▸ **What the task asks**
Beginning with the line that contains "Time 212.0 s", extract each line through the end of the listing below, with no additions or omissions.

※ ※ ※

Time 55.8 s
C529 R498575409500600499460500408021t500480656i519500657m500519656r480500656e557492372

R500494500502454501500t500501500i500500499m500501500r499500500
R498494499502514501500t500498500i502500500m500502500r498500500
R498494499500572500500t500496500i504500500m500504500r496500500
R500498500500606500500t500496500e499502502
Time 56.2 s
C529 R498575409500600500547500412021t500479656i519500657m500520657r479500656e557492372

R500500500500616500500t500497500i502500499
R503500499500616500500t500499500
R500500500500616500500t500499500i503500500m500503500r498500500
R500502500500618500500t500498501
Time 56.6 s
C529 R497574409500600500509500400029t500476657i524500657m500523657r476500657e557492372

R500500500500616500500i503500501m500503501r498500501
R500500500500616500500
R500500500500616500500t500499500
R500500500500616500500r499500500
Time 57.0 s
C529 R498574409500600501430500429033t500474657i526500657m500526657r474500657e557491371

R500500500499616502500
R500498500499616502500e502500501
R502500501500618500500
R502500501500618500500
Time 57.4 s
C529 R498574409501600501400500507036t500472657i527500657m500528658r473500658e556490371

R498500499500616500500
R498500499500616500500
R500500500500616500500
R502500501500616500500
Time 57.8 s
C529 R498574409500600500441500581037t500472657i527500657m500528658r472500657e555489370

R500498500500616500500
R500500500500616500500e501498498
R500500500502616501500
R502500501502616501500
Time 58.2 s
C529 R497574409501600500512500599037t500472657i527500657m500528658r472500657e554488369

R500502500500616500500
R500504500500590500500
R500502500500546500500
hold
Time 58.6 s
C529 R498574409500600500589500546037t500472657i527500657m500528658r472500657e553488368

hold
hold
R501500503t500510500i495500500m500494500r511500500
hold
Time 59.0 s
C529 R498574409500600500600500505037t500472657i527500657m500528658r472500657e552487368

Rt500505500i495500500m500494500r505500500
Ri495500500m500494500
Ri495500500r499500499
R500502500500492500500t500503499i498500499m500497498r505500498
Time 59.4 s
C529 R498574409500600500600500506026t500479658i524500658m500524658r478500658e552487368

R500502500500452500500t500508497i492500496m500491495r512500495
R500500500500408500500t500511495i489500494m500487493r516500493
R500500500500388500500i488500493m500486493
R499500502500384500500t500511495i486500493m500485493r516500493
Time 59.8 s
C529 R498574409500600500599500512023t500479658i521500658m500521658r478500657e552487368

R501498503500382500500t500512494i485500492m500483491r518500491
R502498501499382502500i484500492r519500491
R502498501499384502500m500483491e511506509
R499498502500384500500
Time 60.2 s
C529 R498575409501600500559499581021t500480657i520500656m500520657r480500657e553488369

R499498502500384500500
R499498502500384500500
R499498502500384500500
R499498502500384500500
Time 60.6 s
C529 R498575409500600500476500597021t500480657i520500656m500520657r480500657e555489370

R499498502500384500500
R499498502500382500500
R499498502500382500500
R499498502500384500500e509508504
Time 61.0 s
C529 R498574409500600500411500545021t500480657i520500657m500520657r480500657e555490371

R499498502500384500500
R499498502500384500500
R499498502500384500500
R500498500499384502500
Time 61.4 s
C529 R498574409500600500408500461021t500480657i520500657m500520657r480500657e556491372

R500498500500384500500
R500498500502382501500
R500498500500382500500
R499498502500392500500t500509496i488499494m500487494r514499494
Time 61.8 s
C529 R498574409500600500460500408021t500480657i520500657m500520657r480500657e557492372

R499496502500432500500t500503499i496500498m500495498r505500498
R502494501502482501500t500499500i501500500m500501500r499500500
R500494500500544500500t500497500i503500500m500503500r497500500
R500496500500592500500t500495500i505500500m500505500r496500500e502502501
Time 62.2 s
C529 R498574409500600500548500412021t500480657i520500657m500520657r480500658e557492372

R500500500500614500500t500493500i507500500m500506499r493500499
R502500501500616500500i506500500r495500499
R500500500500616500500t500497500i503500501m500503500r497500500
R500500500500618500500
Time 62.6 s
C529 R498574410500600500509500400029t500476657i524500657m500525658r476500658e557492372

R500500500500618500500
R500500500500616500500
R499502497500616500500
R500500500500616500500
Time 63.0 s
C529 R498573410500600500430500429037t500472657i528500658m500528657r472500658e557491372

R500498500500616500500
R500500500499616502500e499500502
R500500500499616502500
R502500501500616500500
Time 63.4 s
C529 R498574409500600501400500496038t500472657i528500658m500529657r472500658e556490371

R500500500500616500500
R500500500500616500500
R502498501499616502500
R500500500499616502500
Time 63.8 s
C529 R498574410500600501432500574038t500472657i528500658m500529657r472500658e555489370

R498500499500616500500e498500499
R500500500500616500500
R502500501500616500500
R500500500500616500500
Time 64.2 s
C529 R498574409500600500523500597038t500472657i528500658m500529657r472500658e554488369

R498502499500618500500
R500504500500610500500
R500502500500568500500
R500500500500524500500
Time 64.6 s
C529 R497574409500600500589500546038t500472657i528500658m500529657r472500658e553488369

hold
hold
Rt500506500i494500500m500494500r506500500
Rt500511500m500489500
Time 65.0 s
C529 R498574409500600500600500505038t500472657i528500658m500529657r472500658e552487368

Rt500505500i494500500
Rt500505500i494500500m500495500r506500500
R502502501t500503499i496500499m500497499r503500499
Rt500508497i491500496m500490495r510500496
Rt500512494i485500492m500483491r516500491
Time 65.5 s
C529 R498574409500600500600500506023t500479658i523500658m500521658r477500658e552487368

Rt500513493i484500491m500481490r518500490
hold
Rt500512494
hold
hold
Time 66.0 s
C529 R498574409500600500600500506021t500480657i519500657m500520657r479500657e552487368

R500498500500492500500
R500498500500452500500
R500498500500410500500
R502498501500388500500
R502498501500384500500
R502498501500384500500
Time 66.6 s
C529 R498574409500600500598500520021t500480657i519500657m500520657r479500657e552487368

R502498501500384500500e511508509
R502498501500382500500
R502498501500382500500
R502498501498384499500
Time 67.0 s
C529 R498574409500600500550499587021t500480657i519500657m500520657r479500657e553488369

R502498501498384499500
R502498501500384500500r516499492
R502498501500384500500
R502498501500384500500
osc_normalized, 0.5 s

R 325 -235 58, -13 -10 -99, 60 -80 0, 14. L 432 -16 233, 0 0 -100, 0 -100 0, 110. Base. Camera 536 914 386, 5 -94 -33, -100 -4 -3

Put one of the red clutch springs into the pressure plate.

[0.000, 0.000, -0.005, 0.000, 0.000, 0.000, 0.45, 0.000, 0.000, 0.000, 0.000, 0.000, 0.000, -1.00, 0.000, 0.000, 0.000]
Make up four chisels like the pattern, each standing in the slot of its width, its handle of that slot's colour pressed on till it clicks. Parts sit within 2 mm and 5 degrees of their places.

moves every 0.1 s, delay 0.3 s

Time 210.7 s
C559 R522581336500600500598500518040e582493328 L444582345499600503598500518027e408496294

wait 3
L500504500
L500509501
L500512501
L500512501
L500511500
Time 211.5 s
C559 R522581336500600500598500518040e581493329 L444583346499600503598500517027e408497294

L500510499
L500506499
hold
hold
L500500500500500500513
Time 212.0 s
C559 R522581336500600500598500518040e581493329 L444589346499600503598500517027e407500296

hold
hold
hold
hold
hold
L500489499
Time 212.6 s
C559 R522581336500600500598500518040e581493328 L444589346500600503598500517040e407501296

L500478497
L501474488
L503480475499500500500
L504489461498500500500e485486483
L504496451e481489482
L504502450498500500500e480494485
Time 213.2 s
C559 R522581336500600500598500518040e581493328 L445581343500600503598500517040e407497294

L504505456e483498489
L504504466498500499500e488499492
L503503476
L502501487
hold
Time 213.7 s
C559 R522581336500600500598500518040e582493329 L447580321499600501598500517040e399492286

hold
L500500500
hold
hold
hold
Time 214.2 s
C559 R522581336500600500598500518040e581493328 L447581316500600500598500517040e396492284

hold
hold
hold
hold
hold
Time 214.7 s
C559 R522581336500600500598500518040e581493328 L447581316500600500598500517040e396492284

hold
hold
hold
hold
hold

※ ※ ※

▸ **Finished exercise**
Time 212.0 s
C559 R522581336500600500598500518040e581493329 L444589346499600503598500517027e407500296

hold
hold
hold
hold
hold
L500489499
Time 212.6 s
C559 R522581336500600500598500518040e581493328 L444589346500600503598500517040e407501296

L500478497
L501474488
L503480475499500500500
L504489461498500500500e485486483
L504496451e481489482
L504502450498500500500e480494485
Time 213.2 s
C559 R522581336500600500598500518040e581493328 L445581343500600503598500517040e407497294

L504505456e483498489
L504504466498500499500e488499492
L503503476
L502501487
hold
Time 213.7 s
C559 R522581336500600500598500518040e582493329 L447580321499600501598500517040e399492286

hold
L500500500
hold
hold
hold
Time 214.2 s
C559 R522581336500600500598500518040e581493328 L447581316500600500598500517040e396492284

hold
hold
hold
hold
hold
Time 214.7 s
C559 R522581336500600500598500518040e581493328 L447581316500600500598500517040e396492284

hold
hold
hold
hold
hold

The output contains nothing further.